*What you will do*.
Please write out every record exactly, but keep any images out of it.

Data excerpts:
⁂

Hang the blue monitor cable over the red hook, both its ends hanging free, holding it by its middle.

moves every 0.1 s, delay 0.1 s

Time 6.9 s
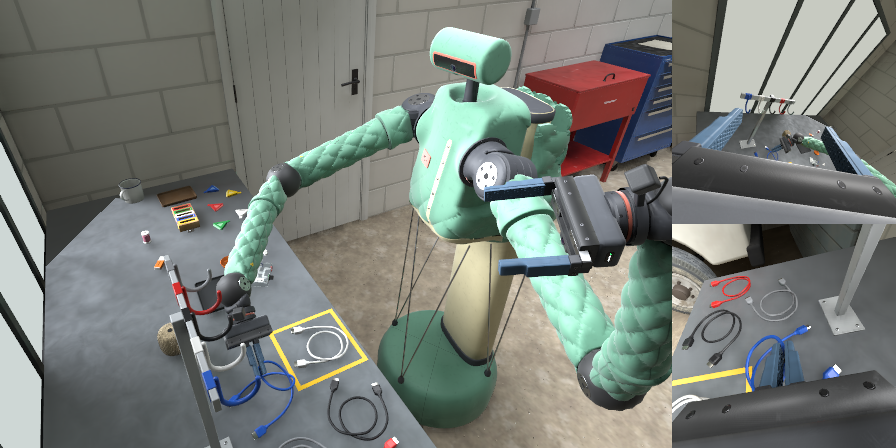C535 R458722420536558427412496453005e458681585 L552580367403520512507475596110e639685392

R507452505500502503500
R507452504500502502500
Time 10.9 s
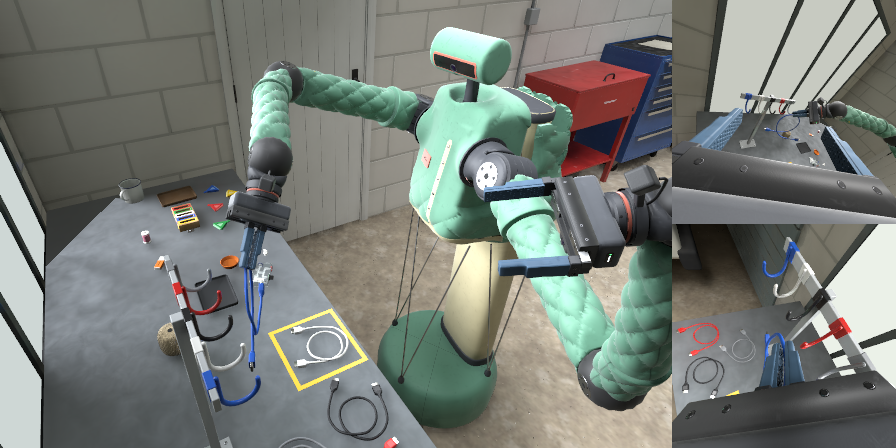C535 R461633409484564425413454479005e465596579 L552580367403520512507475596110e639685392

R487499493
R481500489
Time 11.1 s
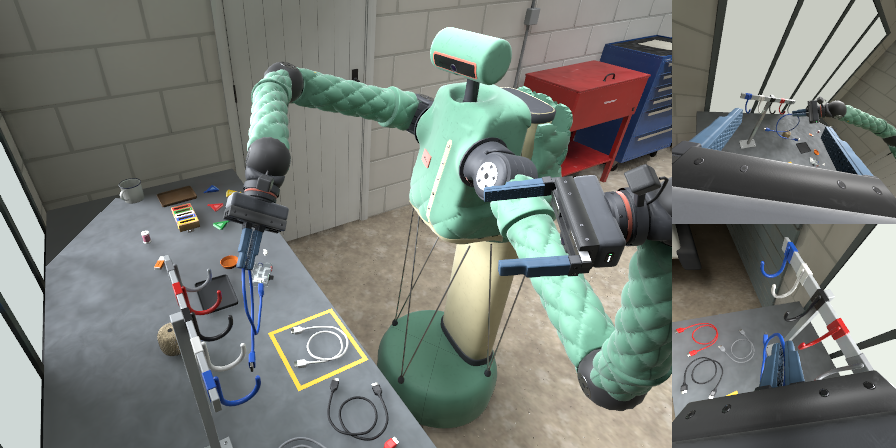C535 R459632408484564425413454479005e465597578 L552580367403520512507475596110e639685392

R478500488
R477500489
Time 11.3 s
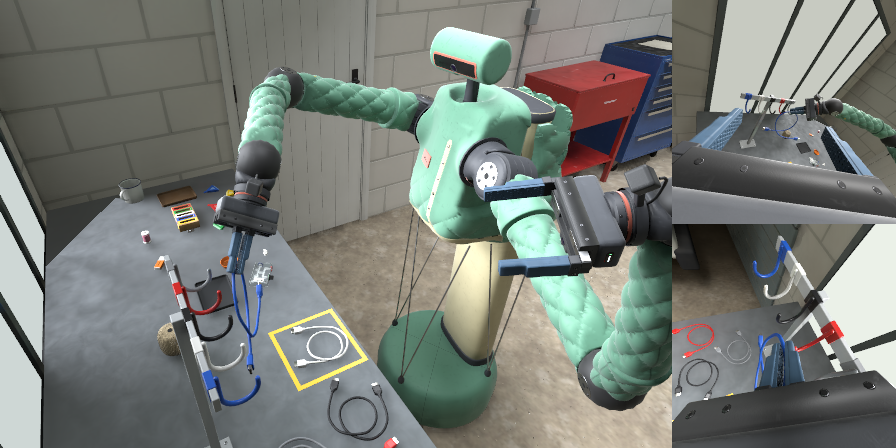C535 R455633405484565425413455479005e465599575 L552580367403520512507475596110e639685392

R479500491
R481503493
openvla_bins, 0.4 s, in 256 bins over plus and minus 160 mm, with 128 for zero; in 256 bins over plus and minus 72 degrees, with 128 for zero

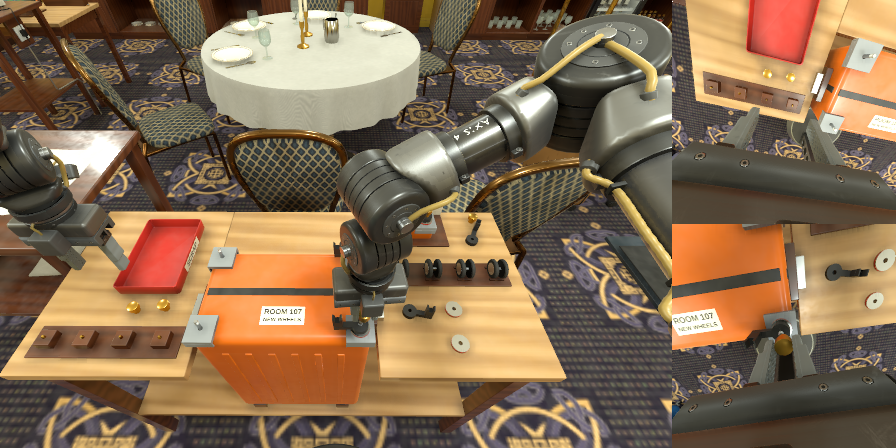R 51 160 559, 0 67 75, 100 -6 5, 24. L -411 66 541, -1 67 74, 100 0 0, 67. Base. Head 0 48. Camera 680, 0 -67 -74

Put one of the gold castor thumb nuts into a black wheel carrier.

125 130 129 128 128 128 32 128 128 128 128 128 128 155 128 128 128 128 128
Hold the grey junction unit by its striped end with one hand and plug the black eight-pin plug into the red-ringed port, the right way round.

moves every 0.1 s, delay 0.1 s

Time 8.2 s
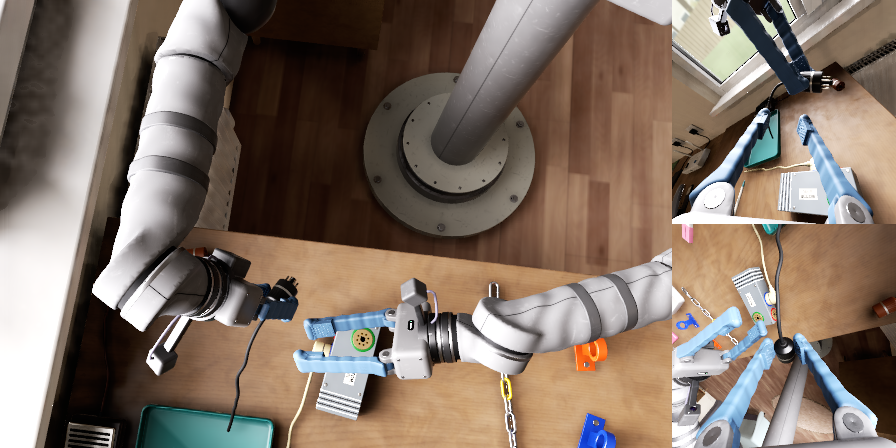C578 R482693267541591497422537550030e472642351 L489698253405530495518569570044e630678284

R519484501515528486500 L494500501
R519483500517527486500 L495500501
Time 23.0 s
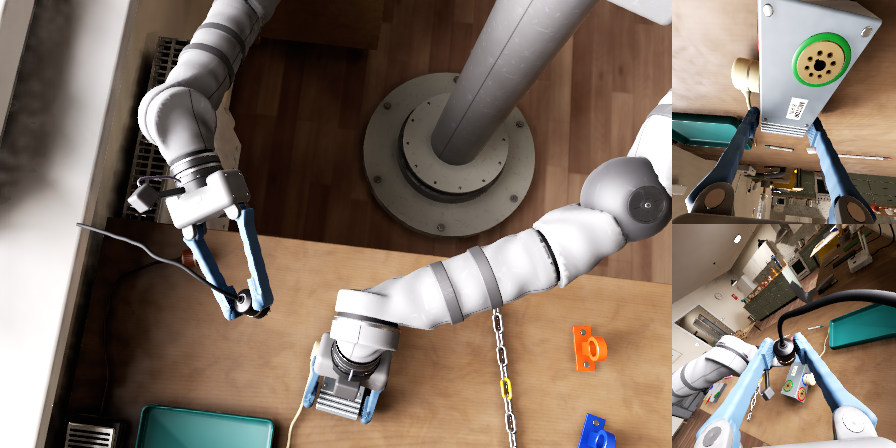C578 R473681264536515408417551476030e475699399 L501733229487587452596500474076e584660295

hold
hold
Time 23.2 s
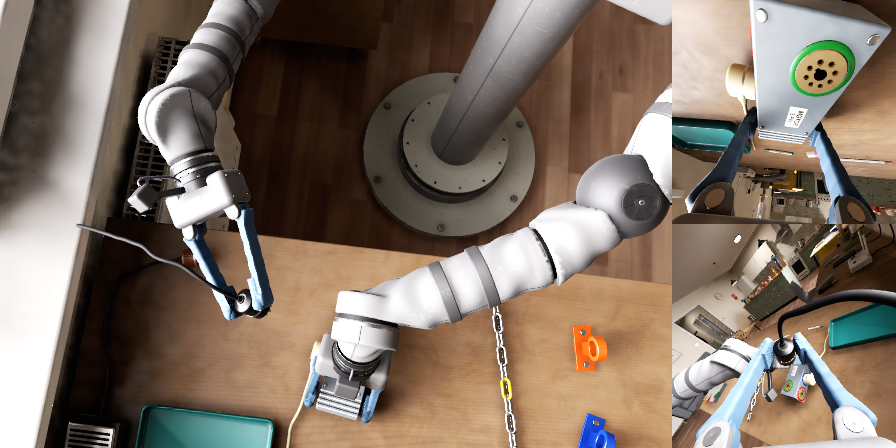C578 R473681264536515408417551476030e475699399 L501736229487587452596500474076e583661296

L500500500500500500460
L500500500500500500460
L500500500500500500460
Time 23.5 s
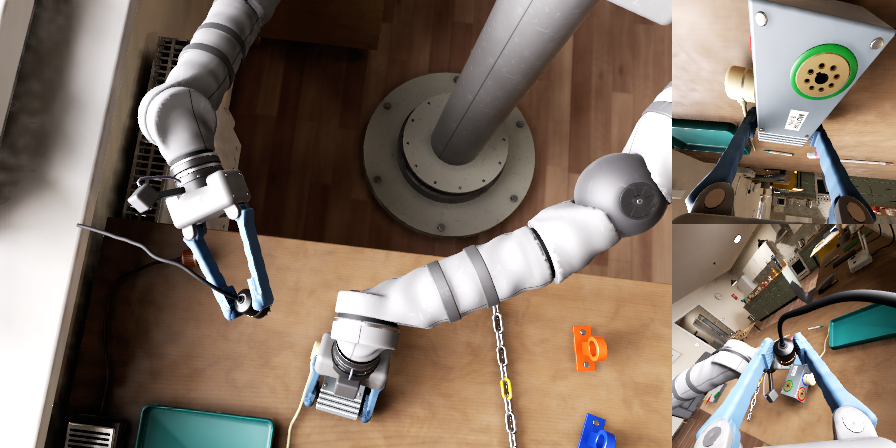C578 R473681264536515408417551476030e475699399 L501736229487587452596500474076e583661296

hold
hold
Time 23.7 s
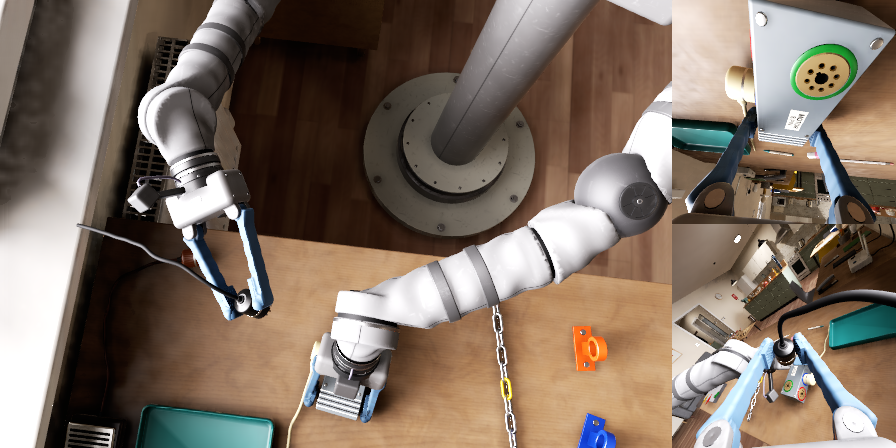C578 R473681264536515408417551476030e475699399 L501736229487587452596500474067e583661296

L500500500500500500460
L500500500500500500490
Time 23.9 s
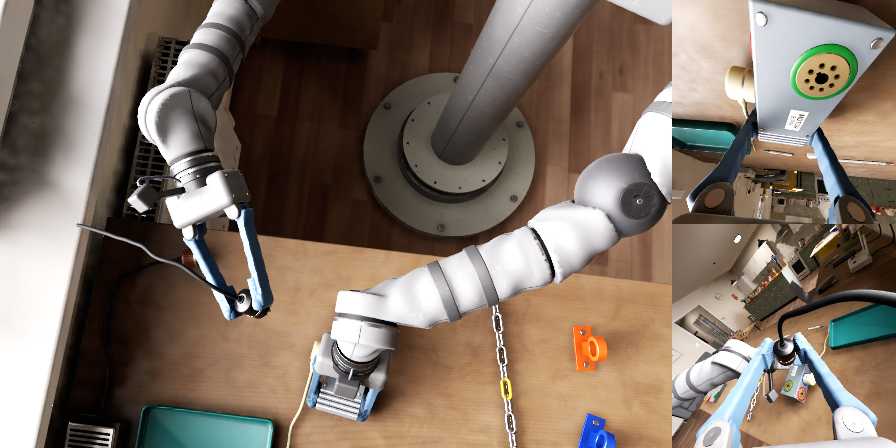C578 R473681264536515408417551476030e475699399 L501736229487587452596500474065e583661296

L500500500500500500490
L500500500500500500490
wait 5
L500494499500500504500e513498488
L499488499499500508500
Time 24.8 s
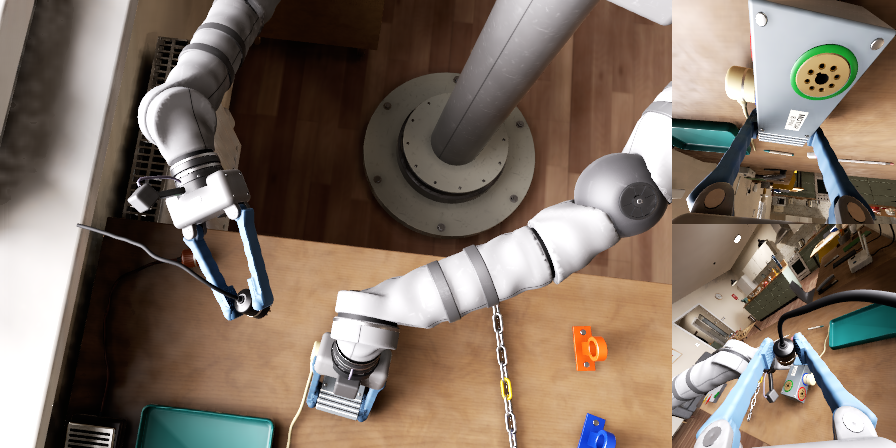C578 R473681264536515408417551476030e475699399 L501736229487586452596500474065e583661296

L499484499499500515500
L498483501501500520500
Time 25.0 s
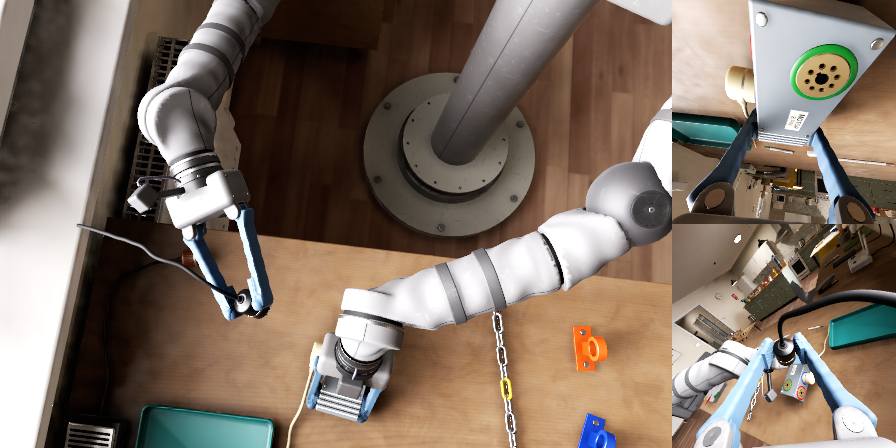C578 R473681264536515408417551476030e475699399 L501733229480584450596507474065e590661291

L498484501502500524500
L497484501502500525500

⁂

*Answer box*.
Hang the blue monitor cable over the red hook, both its ends hanging free, holding it by its middle.

moves every 0.1 s, delay 0.1 s

Time 6.9 s
C535 R458722420536558427412496453005e458681585 L552580367403520512507475596110e639685392

R507452505500502503500
R507452504500502502500
Time 10.9 s
C535 R461633409484564425413454479005e465596579 L552580367403520512507475596110e639685392

R487499493
R481500489
Time 11.1 s
C535 R459632408484564425413454479005e465597578 L552580367403520512507475596110e639685392

R478500488
R477500489
Time 11.3 s
C535 R455633405484565425413455479005e465599575 L552580367403520512507475596110e639685392

R479500491
R481503493
openvla_bins, 0.4 s, in 256 bins over plus and minus 160 mm, with 128 for zero; in 256 bins over plus and minus 72 degrees, with 128 for zero

R 51 160 559, 0 67 75, 100 -6 5, 24. L -411 66 541, -1 67 74, 100 0 0, 67. Base. Head 0 48. Camera 680, 0 -67 -74

Put one of the gold castor thumb nuts into a black wheel carrier.

125 130 129 128 128 128 32 128 128 128 128 128 128 155 128 128 128 128 128
Hold the grey junction unit by its striped end with one hand and plug the black eight-pin plug into the red-ringed port, the right way round.

moves every 0.1 s, delay 0.1 s

Time 8.2 s
C578 R482693267541591497422537550030e472642351 L489698253405530495518569570044e630678284

R519484501515528486500 L494500501
R519483500517527486500 L495500501
Time 23.0 s
C578 R473681264536515408417551476030e475699399 L501733229487587452596500474076e584660295

hold
hold
Time 23.2 s
C578 R473681264536515408417551476030e475699399 L501736229487587452596500474076e583661296

L500500500500500500460
L500500500500500500460
L500500500500500500460
Time 23.5 s
C578 R473681264536515408417551476030e475699399 L501736229487587452596500474076e583661296

hold
hold
Time 23.7 s
C578 R473681264536515408417551476030e475699399 L501736229487587452596500474067e583661296

L500500500500500500460
L500500500500500500490
Time 23.9 s
C578 R473681264536515408417551476030e475699399 L501736229487587452596500474065e583661296

L500500500500500500490
L500500500500500500490
wait 5
L500494499500500504500e513498488
L499488499499500508500
Time 24.8 s
C578 R473681264536515408417551476030e475699399 L501736229487586452596500474065e583661296

L499484499499500515500
L498483501501500520500
Time 25.0 s
C578 R473681264536515408417551476030e475699399 L501733229480584450596507474065e590661291

L498484501502500524500
L497484501502500525500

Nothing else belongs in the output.